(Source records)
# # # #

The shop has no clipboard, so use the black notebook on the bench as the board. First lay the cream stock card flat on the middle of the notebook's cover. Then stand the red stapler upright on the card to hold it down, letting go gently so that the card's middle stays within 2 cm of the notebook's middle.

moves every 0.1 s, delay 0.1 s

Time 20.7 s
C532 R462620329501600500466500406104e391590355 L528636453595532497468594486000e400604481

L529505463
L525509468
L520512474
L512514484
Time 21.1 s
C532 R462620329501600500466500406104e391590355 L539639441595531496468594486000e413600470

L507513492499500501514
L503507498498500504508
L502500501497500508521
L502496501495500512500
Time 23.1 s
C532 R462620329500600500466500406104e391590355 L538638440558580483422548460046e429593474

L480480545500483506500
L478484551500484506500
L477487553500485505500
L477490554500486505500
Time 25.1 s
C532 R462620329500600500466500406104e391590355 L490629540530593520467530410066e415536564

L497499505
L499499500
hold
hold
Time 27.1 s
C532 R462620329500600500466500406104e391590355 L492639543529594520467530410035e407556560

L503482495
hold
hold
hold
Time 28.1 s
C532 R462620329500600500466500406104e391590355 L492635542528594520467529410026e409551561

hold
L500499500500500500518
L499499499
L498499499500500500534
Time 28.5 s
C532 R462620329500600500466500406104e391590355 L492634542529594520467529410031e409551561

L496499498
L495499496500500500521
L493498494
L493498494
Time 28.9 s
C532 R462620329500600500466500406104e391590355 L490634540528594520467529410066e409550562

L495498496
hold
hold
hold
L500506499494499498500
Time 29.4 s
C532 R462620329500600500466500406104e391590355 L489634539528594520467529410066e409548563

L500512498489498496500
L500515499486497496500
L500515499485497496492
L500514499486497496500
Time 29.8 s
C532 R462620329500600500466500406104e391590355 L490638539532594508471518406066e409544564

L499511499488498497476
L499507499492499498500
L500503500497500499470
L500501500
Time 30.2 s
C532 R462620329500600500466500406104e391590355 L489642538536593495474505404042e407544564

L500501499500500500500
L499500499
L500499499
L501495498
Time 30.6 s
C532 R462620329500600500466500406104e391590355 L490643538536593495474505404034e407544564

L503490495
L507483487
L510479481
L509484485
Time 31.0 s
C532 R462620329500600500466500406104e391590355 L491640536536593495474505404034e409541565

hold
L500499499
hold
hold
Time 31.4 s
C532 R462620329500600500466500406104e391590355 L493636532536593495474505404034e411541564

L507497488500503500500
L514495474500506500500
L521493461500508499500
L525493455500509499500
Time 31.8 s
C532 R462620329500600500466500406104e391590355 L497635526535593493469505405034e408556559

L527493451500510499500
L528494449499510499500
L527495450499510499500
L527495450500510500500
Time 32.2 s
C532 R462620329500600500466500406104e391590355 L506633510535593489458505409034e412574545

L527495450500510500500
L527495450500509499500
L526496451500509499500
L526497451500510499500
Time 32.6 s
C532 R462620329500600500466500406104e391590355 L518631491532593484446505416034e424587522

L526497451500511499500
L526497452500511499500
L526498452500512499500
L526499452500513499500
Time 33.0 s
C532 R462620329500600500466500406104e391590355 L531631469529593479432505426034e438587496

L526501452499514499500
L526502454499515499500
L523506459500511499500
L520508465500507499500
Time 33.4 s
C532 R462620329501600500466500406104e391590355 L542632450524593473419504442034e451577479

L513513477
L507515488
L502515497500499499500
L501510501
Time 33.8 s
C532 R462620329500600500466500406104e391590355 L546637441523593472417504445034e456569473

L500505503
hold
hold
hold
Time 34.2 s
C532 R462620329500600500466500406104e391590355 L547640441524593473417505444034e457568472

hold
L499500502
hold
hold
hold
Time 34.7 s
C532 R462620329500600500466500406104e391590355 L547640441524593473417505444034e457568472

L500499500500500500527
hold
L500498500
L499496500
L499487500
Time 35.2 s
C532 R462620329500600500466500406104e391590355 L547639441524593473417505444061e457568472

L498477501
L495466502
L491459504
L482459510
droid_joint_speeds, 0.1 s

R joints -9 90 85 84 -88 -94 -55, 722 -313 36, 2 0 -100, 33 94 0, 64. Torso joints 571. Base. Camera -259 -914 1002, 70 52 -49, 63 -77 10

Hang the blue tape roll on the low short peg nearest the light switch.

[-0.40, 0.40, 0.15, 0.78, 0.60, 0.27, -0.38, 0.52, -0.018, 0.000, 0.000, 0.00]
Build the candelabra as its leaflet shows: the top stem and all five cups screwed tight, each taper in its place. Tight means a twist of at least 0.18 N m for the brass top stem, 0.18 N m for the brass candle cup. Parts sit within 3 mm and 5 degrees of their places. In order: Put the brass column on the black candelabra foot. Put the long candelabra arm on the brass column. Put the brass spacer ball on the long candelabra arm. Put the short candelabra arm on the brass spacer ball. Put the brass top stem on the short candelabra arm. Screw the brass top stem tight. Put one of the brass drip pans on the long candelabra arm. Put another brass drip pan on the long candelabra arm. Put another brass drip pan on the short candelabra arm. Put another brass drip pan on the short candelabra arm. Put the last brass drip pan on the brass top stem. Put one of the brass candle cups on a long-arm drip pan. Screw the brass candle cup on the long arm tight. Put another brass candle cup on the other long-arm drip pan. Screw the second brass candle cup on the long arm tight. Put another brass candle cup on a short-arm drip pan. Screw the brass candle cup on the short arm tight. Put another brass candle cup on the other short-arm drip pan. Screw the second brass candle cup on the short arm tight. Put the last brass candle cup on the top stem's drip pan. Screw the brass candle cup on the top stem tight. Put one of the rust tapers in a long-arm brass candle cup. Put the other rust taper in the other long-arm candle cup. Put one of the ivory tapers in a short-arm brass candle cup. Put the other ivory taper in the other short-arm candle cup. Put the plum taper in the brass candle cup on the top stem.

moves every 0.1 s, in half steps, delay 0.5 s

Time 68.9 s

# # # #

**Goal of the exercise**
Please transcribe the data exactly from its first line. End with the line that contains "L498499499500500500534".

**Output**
The shop has no clipboard, so use the black notebook on the bench as the board. First lay the cream stock card flat on the middle of the notebook's cover. Then stand the red stapler upright on the card to hold it down, letting go gently so that the card's middle stays within 2 cm of the notebook's middle.

moves every 0.1 s, delay 0.1 s

Time 20.7 s
C532 R462620329501600500466500406104e391590355 L528636453595532497468594486000e400604481

L529505463
L525509468
L520512474
L512514484
Time 21.1 s
C532 R462620329501600500466500406104e391590355 L539639441595531496468594486000e413600470

L507513492499500501514
L503507498498500504508
L502500501497500508521
L502496501495500512500
Time 23.1 s
C532 R462620329500600500466500406104e391590355 L538638440558580483422548460046e429593474

L480480545500483506500
L478484551500484506500
L477487553500485505500
L477490554500486505500
Time 25.1 s
C532 R462620329500600500466500406104e391590355 L490629540530593520467530410066e415536564

L497499505
L499499500
hold
hold
Time 27.1 s
C532 R462620329500600500466500406104e391590355 L492639543529594520467530410035e407556560

L503482495
hold
hold
hold
Time 28.1 s
C532 R462620329500600500466500406104e391590355 L492635542528594520467529410026e409551561

hold
L500499500500500500518
L499499499
L498499499500500500534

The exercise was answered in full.